The small-world network paper by Watts and Strogatz (Nature 1998) and scale-free ditto by Barabási and Albert (Science 1999) set off a once-in-a-lifetime boom of network research among statistical physicists. It certainly changed my life because I was one of the network boomers. Or maybe I should say “complex network boomers” because, at that time, it felt apparent that network science was a topic under the greater umbrella of complexity science: Small-world networks embodied the complexity maxim that interesting stuff, and the world itself, happen between order and randomness. Name-checking the then-buzzwords “power-laws,” “universality,” and emergent “self-similarity,” scale-free networks seemed to herald the second coming of self-organized criticality—one of complexity science’s hottest topics in the first half of the 1990s.
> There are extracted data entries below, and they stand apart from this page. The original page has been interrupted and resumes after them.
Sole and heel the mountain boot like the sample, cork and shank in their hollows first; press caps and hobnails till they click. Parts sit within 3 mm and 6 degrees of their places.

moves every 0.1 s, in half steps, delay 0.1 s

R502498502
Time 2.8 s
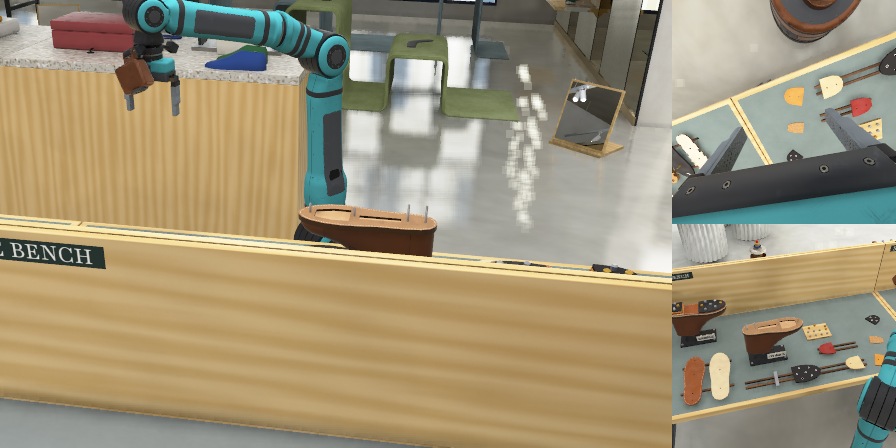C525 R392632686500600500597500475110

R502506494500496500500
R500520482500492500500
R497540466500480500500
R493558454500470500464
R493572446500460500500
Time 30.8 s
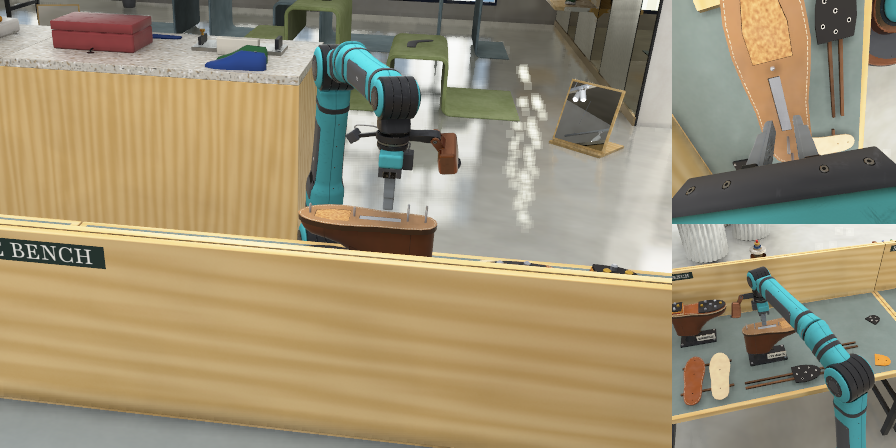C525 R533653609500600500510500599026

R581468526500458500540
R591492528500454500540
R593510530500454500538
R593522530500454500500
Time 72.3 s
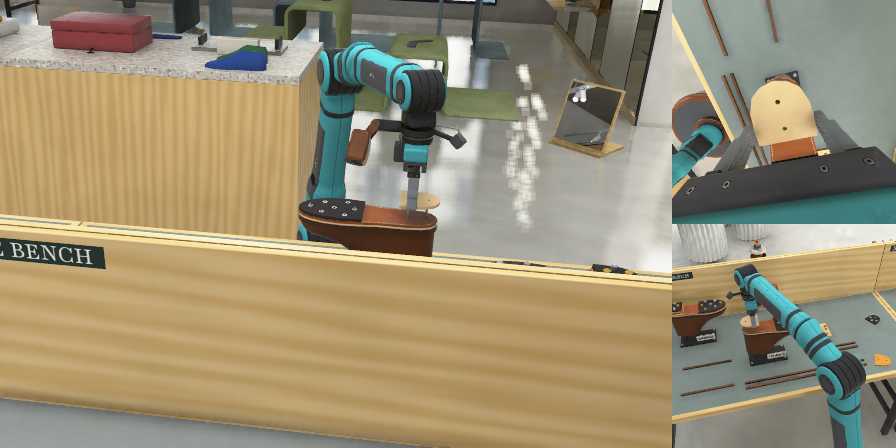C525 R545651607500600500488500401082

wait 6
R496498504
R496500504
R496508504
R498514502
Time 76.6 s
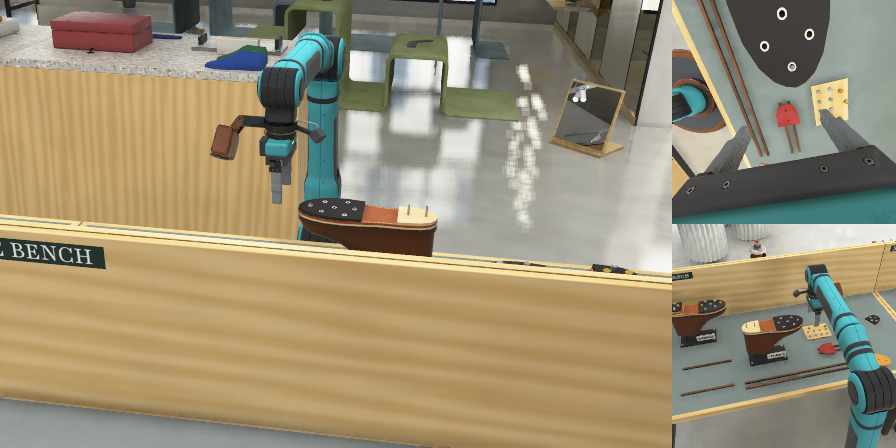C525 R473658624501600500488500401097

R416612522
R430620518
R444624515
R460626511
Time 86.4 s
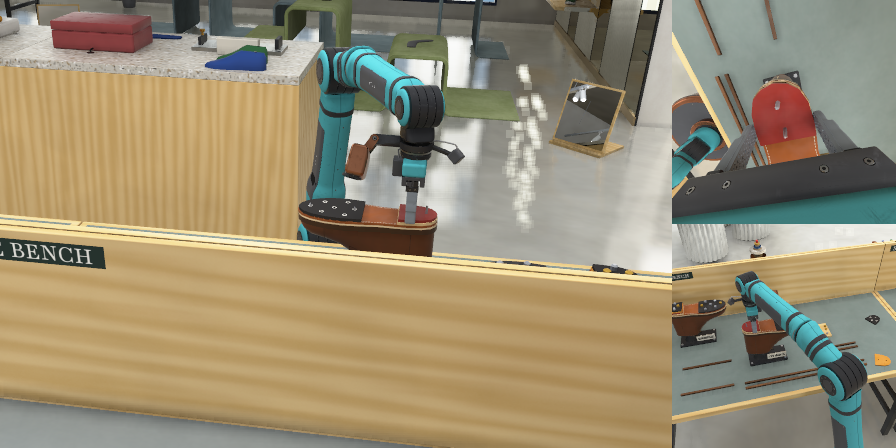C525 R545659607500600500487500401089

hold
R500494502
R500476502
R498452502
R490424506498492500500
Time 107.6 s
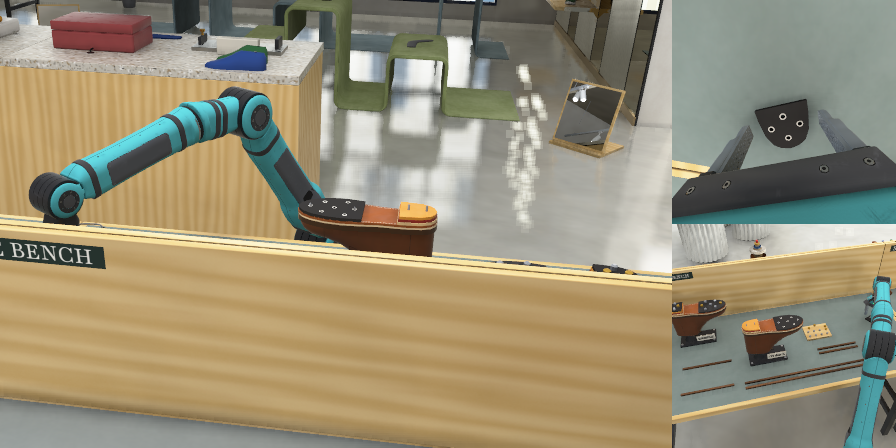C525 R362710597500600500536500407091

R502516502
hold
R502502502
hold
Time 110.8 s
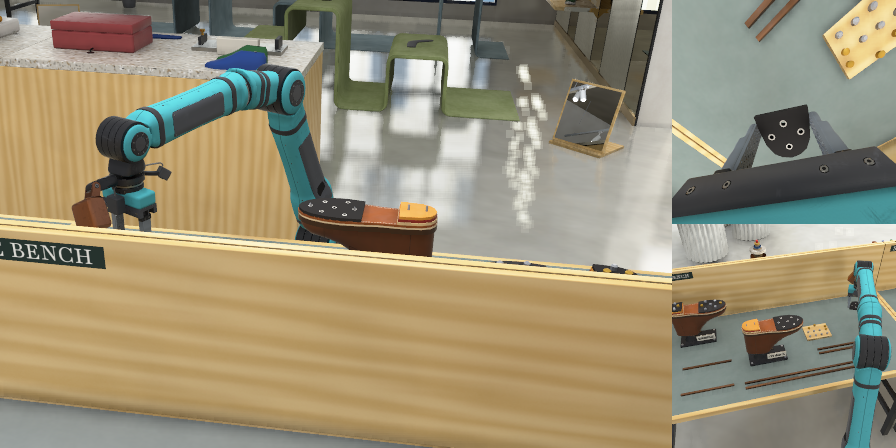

After some years, the “complex” prefix became less frequent. For me, a turning point was when I heard from Mark Newman (probably in early 2005, when I was a postdoc in his group) that his forthcoming book would be called “Networks” and not “Complex Networks.” OK, I thought, “it’s great if we can gather all network science into one field,” ditching “complex” seemed like a worthwhile sacrifice. I didn’t notice that the complexity-science mindset was complemented, almost replaced, by another of the big ideas of the 20th century—structuralism.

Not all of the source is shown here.